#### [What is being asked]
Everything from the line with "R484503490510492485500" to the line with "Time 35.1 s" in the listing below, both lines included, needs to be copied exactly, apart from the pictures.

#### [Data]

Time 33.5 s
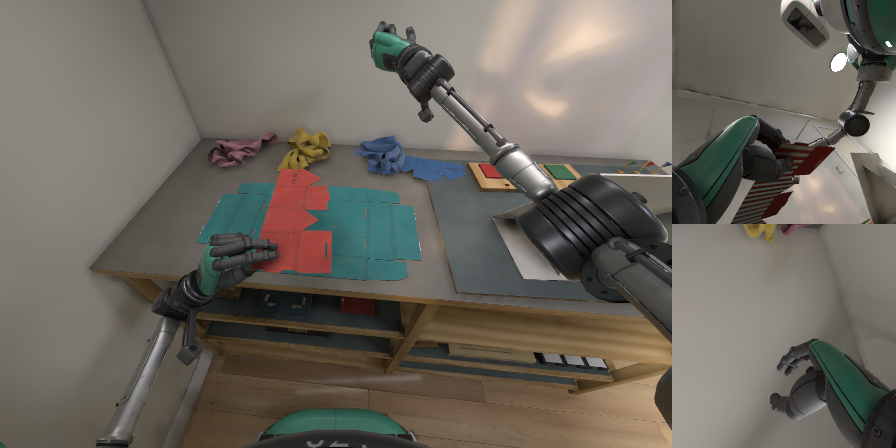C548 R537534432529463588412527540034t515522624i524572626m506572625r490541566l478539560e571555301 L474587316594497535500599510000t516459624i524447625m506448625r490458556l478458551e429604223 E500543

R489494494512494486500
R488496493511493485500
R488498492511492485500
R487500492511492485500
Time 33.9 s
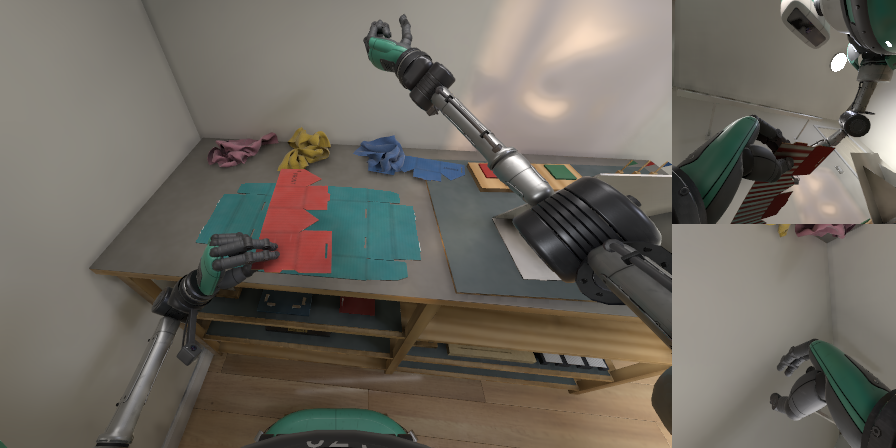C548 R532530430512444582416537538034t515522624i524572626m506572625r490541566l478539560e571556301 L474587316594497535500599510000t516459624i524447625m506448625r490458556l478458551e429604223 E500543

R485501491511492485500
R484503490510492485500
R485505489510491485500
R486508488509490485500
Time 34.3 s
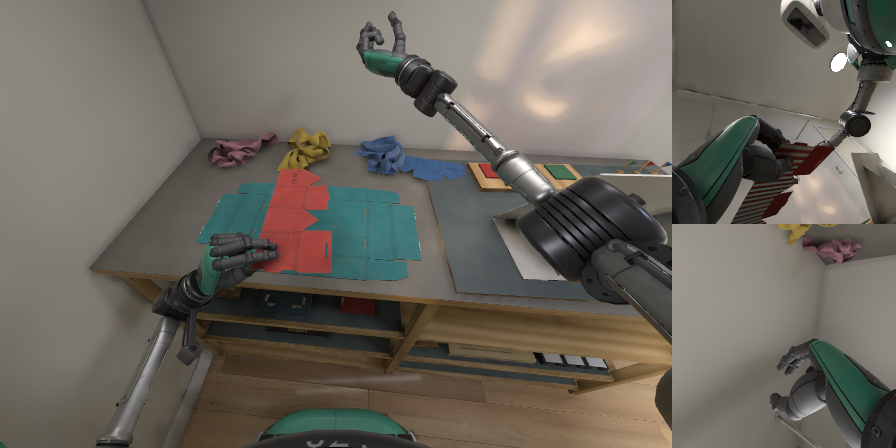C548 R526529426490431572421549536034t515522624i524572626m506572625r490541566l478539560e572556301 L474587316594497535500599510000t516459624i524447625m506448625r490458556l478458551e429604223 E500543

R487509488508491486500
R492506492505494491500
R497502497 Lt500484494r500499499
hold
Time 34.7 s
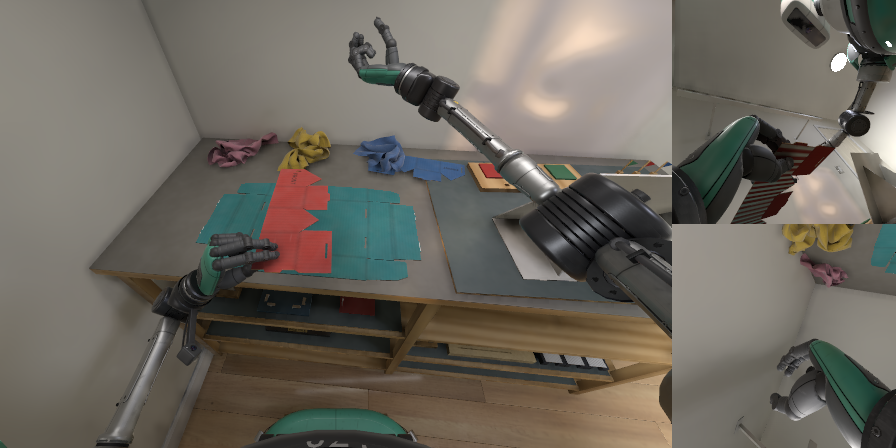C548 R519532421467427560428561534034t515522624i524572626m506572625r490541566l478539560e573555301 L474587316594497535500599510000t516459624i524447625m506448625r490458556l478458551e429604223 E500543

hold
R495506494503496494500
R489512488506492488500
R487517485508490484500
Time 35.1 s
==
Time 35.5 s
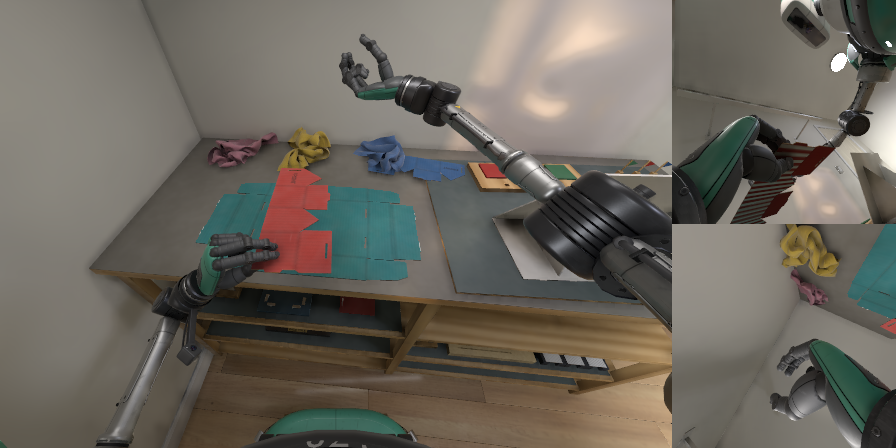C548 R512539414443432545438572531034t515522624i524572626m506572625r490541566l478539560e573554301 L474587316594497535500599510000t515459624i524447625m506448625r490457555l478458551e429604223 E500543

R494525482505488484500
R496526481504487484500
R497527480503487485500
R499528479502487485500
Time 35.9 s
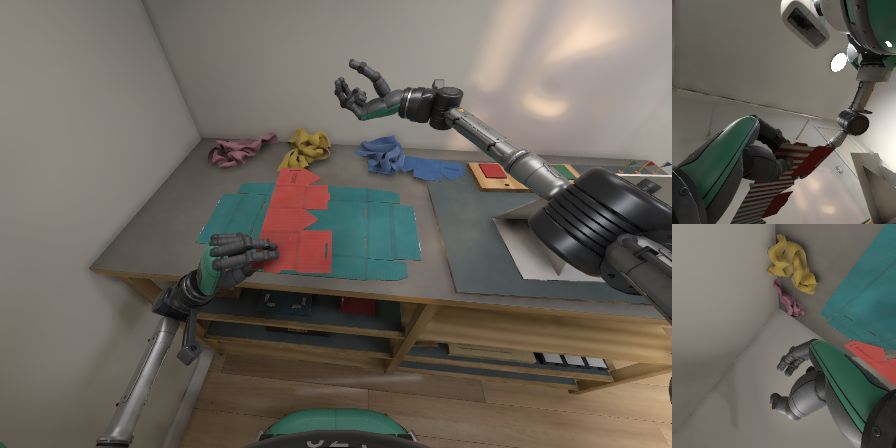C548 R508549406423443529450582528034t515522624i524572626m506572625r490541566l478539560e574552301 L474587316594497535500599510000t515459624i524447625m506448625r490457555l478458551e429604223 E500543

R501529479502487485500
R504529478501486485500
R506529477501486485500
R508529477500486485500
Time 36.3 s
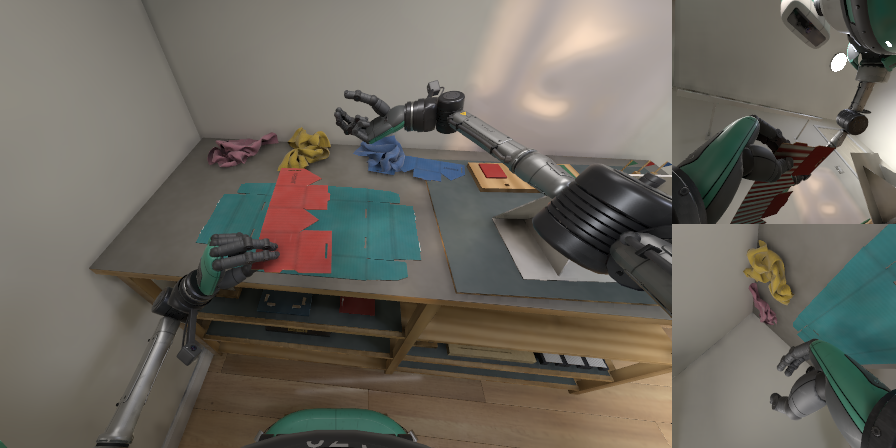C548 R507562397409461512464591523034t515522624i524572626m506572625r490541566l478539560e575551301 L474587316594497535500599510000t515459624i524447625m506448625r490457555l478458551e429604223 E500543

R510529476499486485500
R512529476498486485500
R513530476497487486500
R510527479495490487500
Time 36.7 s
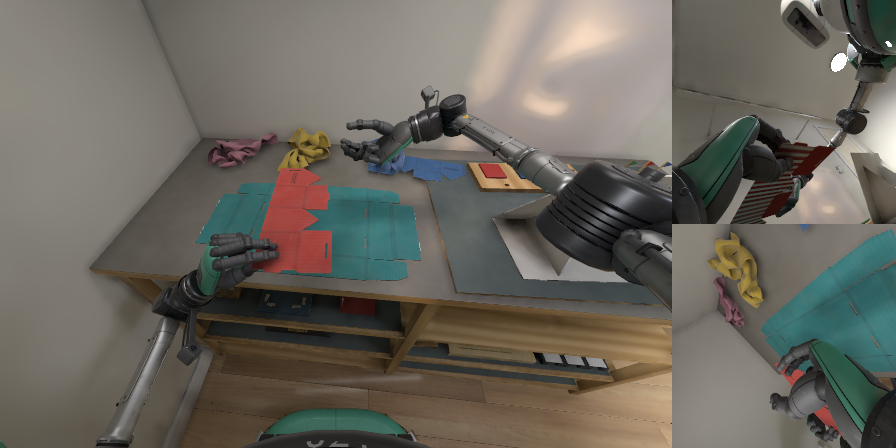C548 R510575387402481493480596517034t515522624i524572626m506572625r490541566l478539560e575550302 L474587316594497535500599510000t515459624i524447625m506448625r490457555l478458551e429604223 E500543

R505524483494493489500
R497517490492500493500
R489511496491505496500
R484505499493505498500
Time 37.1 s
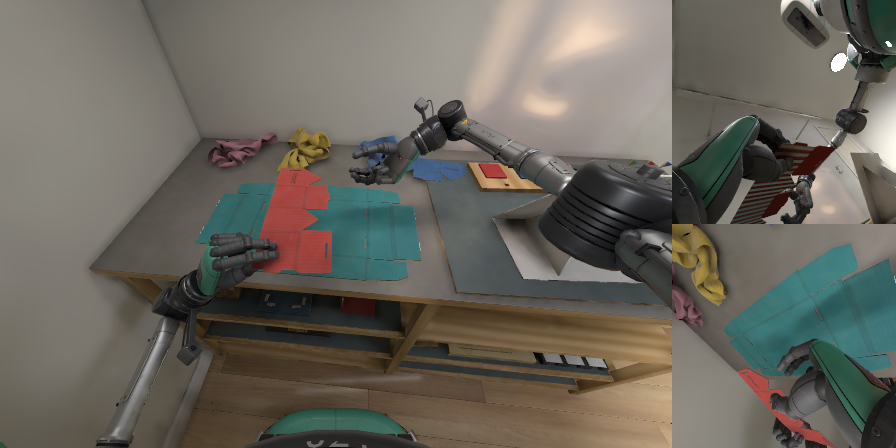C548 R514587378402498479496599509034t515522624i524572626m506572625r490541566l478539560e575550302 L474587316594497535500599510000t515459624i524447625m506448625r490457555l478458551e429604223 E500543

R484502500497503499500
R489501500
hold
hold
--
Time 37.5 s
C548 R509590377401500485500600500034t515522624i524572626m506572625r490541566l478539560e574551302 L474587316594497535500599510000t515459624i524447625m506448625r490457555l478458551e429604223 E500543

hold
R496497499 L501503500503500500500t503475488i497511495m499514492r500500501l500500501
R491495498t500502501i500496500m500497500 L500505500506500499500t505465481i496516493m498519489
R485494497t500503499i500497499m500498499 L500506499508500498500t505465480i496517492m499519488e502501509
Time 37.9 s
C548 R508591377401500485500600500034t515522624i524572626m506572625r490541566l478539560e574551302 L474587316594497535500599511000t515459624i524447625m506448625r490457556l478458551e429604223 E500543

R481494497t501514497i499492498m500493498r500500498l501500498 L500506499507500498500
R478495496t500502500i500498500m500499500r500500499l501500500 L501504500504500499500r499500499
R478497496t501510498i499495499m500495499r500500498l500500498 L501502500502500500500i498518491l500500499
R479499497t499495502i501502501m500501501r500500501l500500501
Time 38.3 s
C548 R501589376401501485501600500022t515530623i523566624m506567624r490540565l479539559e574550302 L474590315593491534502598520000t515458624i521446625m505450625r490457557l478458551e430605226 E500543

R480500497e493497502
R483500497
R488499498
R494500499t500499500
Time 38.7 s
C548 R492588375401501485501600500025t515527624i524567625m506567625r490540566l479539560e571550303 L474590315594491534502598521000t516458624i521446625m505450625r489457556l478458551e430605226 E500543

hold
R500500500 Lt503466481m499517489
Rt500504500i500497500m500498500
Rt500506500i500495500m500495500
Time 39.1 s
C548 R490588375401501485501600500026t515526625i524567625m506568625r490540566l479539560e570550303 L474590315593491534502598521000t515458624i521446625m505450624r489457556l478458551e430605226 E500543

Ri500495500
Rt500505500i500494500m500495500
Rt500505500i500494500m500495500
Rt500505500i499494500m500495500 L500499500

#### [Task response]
R484503490510492485500
R485505489510491485500
R486508488509490485500
Time 34.3 s
C548 R526529426490431572421549536034t515522624i524572626m506572625r490541566l478539560e572556301 L474587316594497535500599510000t516459624i524447625m506448625r490458556l478458551e429604223 E500543

R487509488508491486500
R492506492505494491500
R497502497 Lt500484494r500499499
hold
Time 34.7 s
C548 R519532421467427560428561534034t515522624i524572626m506572625r490541566l478539560e573555301 L474587316594497535500599510000t516459624i524447625m506448625r490458556l478458551e429604223 E500543

hold
R495506494503496494500
R489512488506492488500
R487517485508490484500
Time 35.1 s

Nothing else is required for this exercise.